Jerald Ingram

Personal information
- Born: December 24, 1960 (age 65) Dayton, Ohio, U.S.

Career information
- College: Michigan

Career history
- Michigan (1984) Graduate assistant; Ball State (1985) Tight ends coach; Ball State (1986–1990) Running backs coach; Boston College (1991–1993) Running backs coach; Jacksonville Jaguars (1995–2003) Running backs coach; New York Giants (2004–2013) Running backs coach; New York Guardians (2020) Running backs coach;

Awards and highlights
- 2× Super Bowl champion (XLII, XLVI);

= Jerald Ingram =

American football player and coach (born 1960)

Jerald Ingram (born December 24, 1960) is an American football coach and a former player. He played college football at the fullback position for the University of Michigan from 1979 to 1981 and later served as the running backs coach for the Jacksonville Jaguars (1995–2003) and New York Giants (2004–2013) of the National Football League (NFL).

==Playing career==
Ingram was born in Dayton, Ohio, in 1960 and grew up in Beaver, Pennsylvania.

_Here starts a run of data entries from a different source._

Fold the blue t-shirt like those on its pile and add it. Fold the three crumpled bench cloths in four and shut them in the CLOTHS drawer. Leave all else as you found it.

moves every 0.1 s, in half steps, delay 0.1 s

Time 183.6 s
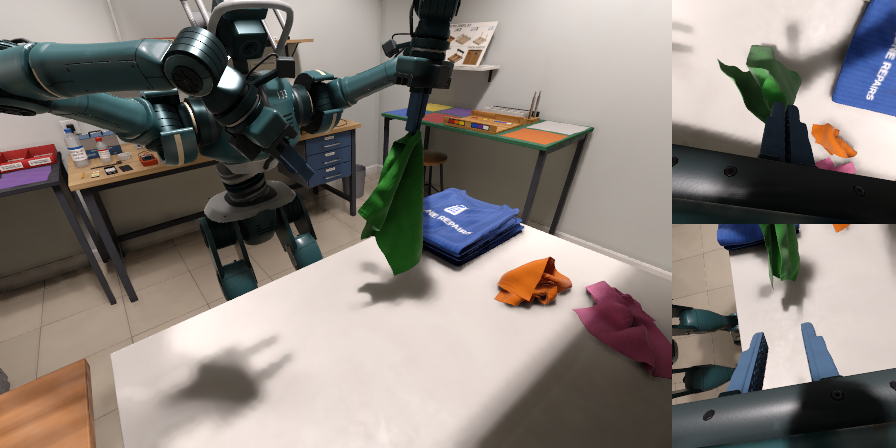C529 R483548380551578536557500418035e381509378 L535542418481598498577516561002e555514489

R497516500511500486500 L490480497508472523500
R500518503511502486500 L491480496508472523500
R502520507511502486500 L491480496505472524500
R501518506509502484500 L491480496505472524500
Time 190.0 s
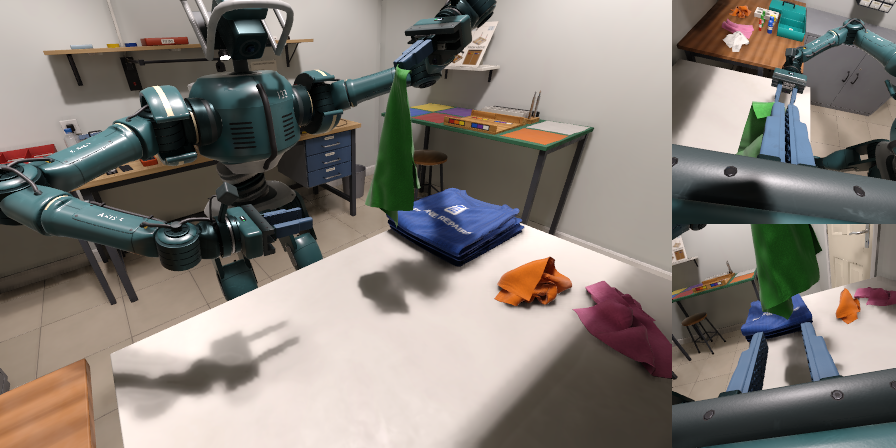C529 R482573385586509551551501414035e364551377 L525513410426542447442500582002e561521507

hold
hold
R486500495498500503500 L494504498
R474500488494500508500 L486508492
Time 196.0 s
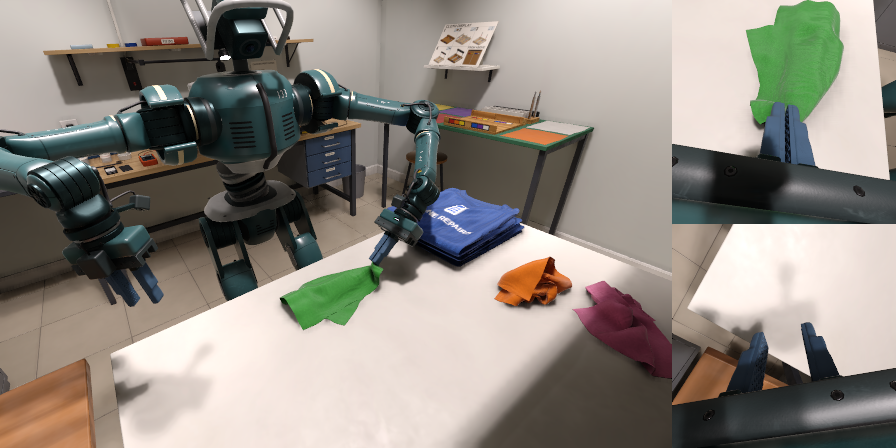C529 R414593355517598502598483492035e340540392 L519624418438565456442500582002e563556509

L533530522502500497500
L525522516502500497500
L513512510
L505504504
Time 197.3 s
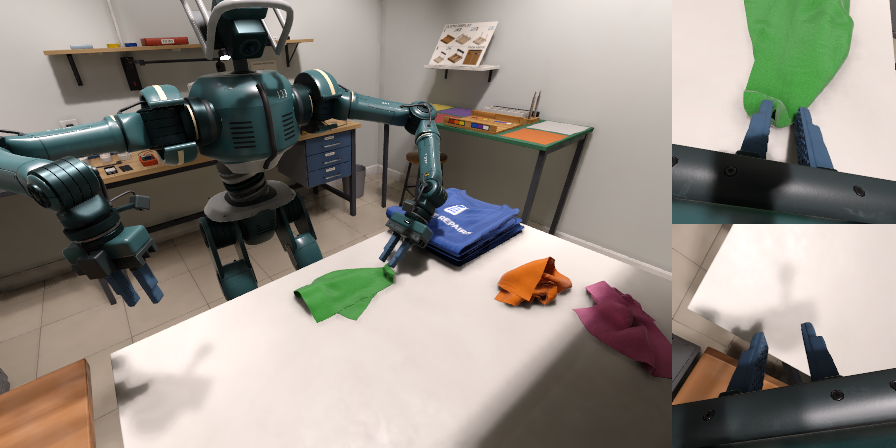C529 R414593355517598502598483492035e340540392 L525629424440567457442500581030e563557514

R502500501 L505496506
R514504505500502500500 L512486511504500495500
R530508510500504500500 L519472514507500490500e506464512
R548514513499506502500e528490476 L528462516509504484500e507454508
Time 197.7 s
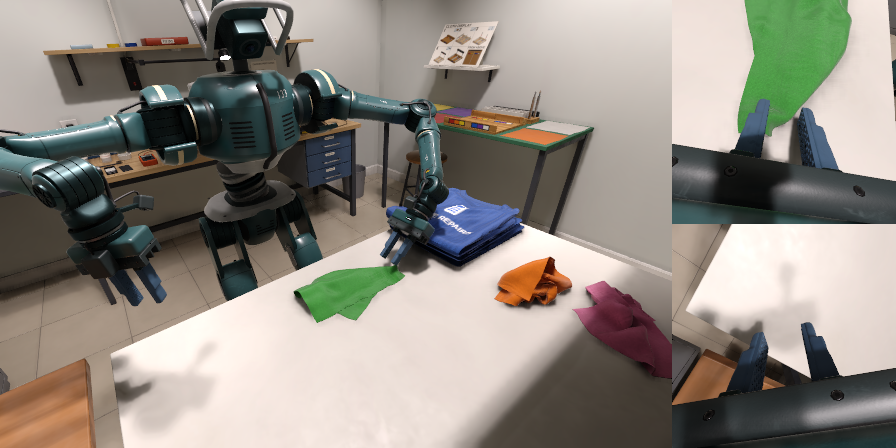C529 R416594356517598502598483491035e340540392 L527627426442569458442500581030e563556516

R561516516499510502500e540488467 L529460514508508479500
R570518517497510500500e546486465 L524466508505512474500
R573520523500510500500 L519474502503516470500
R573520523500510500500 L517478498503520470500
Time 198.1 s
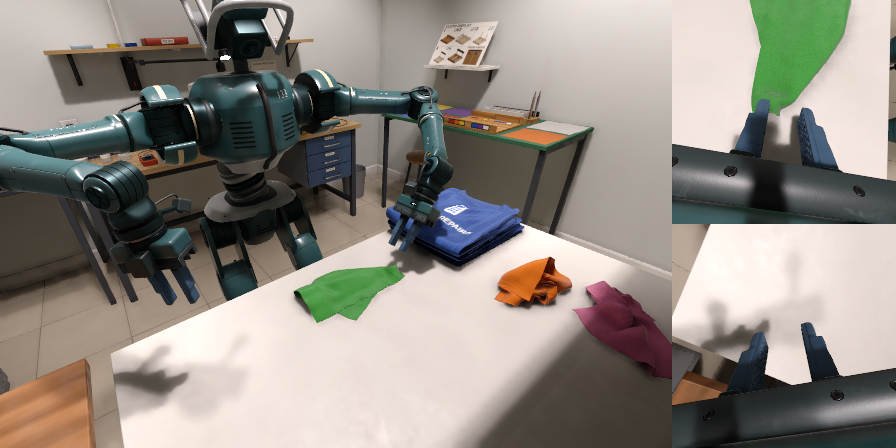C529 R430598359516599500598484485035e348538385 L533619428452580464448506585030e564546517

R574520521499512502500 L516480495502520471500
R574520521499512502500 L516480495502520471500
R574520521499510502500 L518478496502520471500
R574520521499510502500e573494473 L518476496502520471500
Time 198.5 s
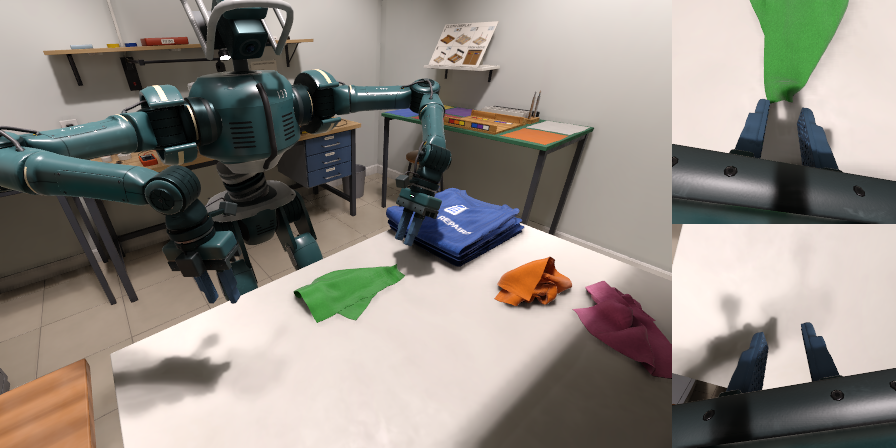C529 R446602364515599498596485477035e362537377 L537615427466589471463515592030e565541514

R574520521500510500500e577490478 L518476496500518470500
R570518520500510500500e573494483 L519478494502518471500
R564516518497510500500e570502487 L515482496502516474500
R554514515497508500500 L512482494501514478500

He enrolled at the University of Michigan in 1979 and played college football as a fullback for Bo Schembechler's Michigan Wolverines football teams from 1979 to 1981. In three years at Michigan, Ingram gained 191 rushing yards on 46 carries.

==Coaching career==
Ingram became a football coach after his playing career at Michigan. He began as a graduate assistant at Michigan in 1984 and then held assistant coaching positions at Ball State University (tight ends, 1985; running backs, 1986–1990) and Boston College (running backs, 1991–1993). In 1995, when Tom Coughlin moved from Boston College to the Jacksonville Jaguars, Ingram followed Coughlin and became the Jaguars' running backs coach from 1995 to 2003. When Coughlin joined the New York Giants in 2004, Ingram again followed and became the Giants' running backs coach from 2004 to 2013. In three seasons under Ingram's tutelage, Tiki Barber emerged as a dominant running back in the NFL, gaining over 5,000 rushing yards through the 2004 and 2006 seasons. In 2008, the Giants led the NFL with 2,518 rushing yards and won Super Bowl XLII in 2008 over the previously undefeated New England Patriots. In January 2014, after the 2013 Giants finished with an offense ranked 28th in the NFL, Ingram was fired by the Giants.

In 2019, Ingram was named running backs coach for the New York Guardians of the newly-formed XFL.